Ceny są „bardzo, bardzo niskie”.

Podczas niedawnej przemowy do inwestorów dyrektor generalny Take-Two stwierdził, że gry są obecnie zbyt tanie w stosunku do tego, co oferują, a także zdradził co nieco na temat tego, jak jego firma ustala ceny swoich produktów.

W zeszłą środę firma Take-Two przeprowadziła telekonferencję dla inwestorów, podczas której Strauss Zelnick podzielił się kilkoma ciekawymi spostrzeżeniami.
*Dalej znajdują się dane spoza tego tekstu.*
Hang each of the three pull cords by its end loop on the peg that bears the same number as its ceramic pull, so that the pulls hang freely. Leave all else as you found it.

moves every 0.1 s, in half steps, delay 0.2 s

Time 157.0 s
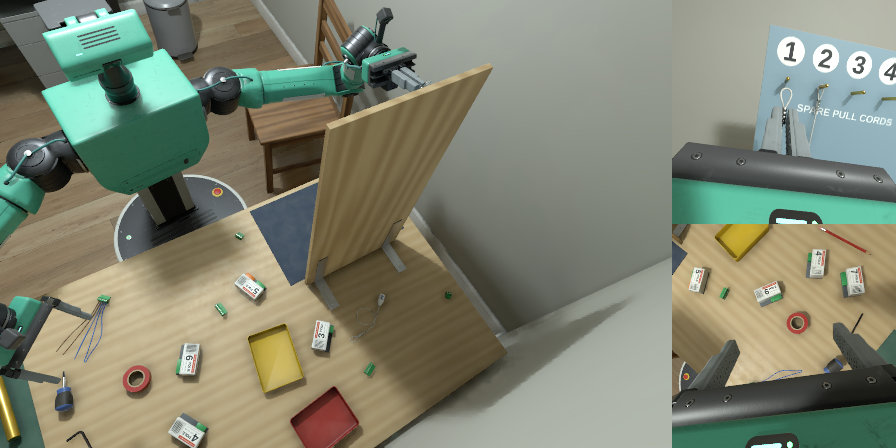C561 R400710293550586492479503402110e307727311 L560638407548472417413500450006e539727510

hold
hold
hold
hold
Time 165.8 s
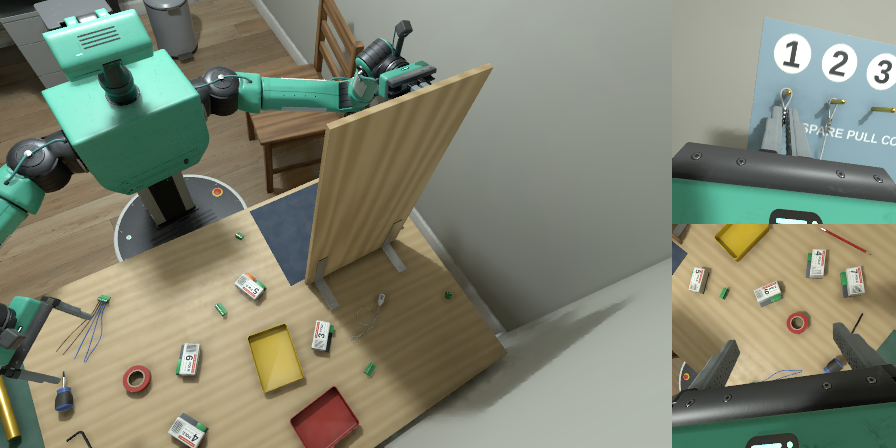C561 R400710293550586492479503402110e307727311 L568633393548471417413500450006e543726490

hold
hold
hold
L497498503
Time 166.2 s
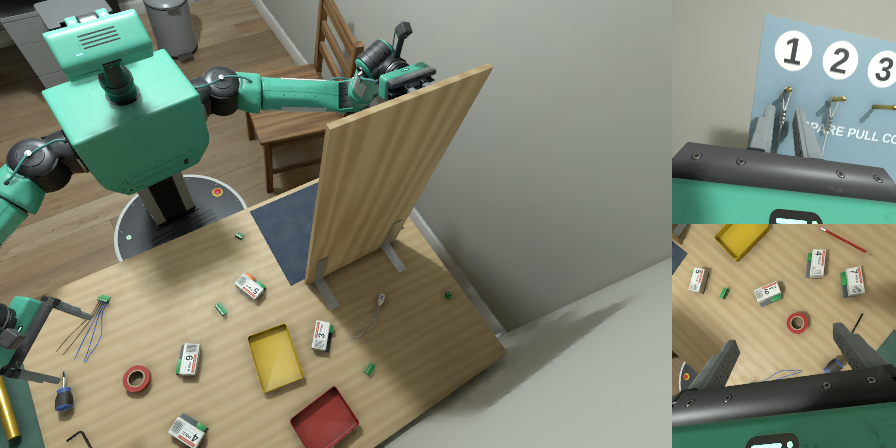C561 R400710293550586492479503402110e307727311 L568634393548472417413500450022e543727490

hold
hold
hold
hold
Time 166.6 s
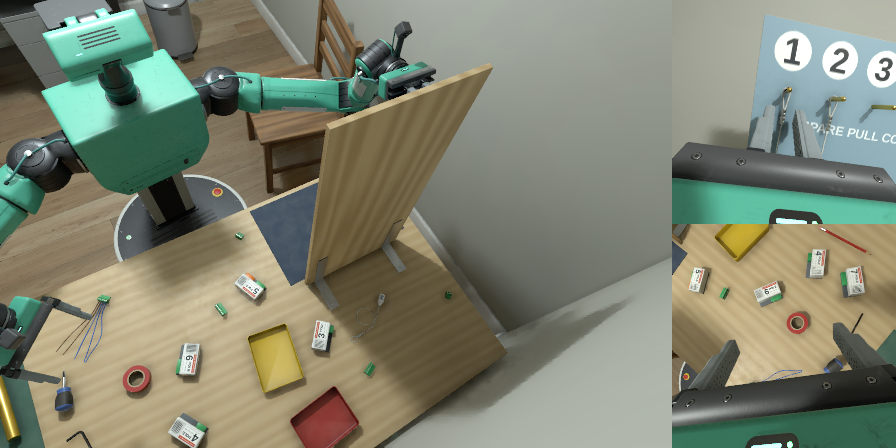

Zacznijmy od tego, że zdaniem szefa Take-Two gry może i coraz mocniej związane są z subskrypcyjnym modelem dystrybucji, jednak nie podlegają tej samej logice rynkowej, co starsze, nieinteraktywne formy rozrywki jak filmy, a wydawcy gier nie są obecnie w stanie podnosić cen tak, jak choćby robi to Netflix.

Zdaniem Zelnicka, ceny gier wynikają z relacji pomiędzy tym, ile treści dostajemy na godzinę rozgrywki, ile godzin rozgrywki możemy się spodziewać oraz jak generalnie oceniamy wartość tego, w co gramy. Ten schemat ma być zauważalny w praktycznie każdej gałęzi przemysłu rozrywkowego, a idąc tym tokiem rozumowania - gry oferują znacznie więcej niż choćby kino. Innymi słowy - godzina gry warta jest więcej, niż godzina filmu, a mimo to za godzinę gry płacimy znacznie mniej.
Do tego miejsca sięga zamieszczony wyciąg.